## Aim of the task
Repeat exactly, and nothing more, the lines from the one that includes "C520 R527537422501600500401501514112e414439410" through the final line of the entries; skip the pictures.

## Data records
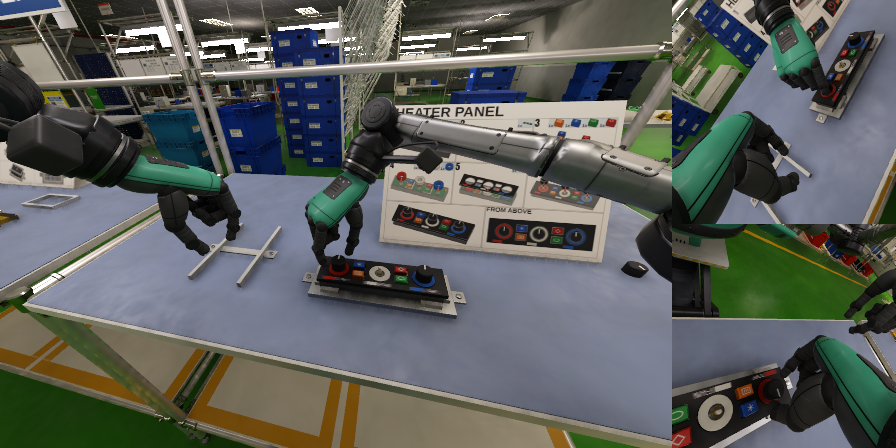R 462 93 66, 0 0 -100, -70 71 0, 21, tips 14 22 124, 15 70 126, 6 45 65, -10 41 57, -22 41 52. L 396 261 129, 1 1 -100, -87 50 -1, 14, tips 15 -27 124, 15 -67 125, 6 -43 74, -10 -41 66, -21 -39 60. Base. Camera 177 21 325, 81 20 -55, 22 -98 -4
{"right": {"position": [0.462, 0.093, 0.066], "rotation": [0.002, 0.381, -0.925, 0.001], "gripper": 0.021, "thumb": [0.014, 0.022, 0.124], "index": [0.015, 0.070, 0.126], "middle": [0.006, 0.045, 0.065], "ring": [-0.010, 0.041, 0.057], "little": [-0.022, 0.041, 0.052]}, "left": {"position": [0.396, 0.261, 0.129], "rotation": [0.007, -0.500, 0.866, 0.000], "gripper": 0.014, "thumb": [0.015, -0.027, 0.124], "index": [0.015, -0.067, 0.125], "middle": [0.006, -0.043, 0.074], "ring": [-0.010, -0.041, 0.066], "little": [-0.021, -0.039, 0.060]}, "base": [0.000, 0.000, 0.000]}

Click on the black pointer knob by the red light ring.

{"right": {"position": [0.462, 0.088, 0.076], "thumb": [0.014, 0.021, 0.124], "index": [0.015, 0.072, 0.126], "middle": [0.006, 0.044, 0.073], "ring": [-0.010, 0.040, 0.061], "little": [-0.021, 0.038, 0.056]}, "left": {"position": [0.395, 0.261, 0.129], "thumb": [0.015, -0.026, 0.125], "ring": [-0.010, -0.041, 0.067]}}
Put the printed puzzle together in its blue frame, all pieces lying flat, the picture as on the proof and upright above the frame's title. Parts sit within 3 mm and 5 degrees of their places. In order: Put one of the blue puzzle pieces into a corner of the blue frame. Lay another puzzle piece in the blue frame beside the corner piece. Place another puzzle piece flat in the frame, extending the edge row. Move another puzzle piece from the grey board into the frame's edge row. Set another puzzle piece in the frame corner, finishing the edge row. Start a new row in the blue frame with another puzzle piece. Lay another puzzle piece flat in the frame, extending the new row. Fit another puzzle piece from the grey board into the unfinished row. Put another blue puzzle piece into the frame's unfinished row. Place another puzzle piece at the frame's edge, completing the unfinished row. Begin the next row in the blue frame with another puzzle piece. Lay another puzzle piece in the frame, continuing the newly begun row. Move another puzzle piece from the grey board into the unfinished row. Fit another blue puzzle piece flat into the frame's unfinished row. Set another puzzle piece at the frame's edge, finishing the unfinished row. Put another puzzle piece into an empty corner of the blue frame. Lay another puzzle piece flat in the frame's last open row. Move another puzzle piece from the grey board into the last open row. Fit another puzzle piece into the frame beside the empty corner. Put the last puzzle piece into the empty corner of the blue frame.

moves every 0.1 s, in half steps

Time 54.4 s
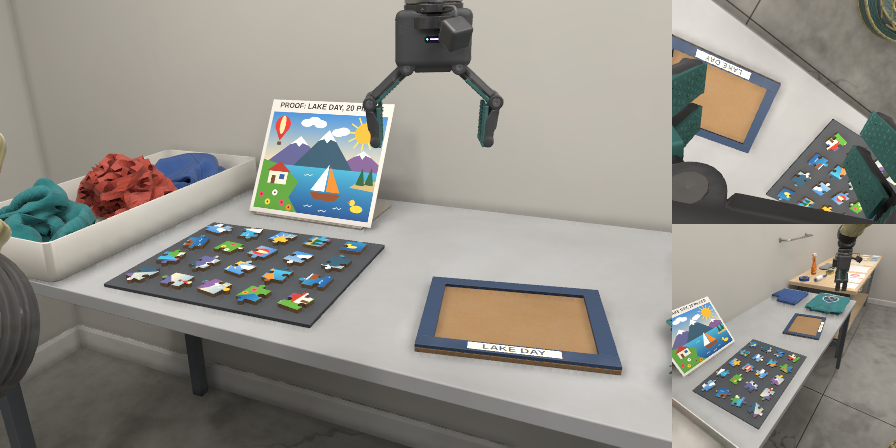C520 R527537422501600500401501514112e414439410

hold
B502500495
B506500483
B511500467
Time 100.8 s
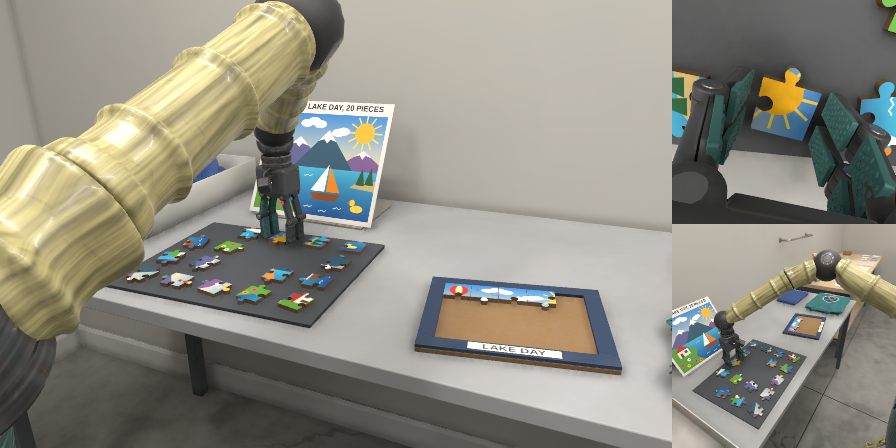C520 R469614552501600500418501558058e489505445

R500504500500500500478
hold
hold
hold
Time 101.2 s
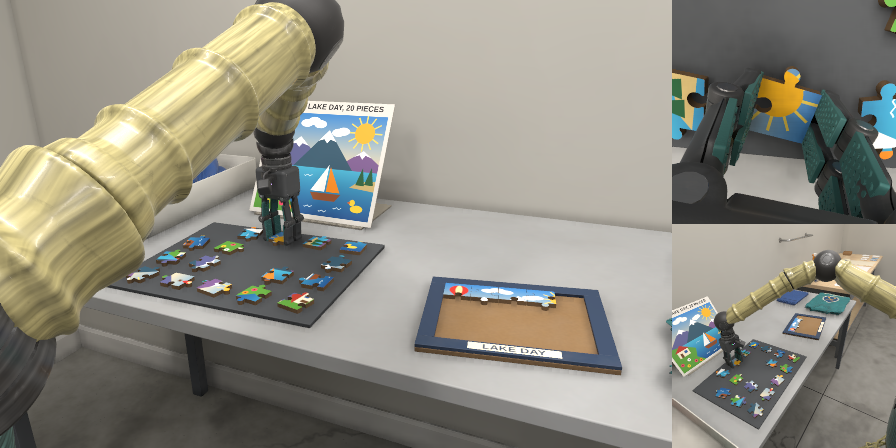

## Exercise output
C520 R527537422501600500401501514112e414439410

hold
B502500495
B506500483
B511500467
Time 100.8 s
C520 R469614552501600500418501558058e489505445

R500504500500500500478
hold
hold
hold
Time 101.2 s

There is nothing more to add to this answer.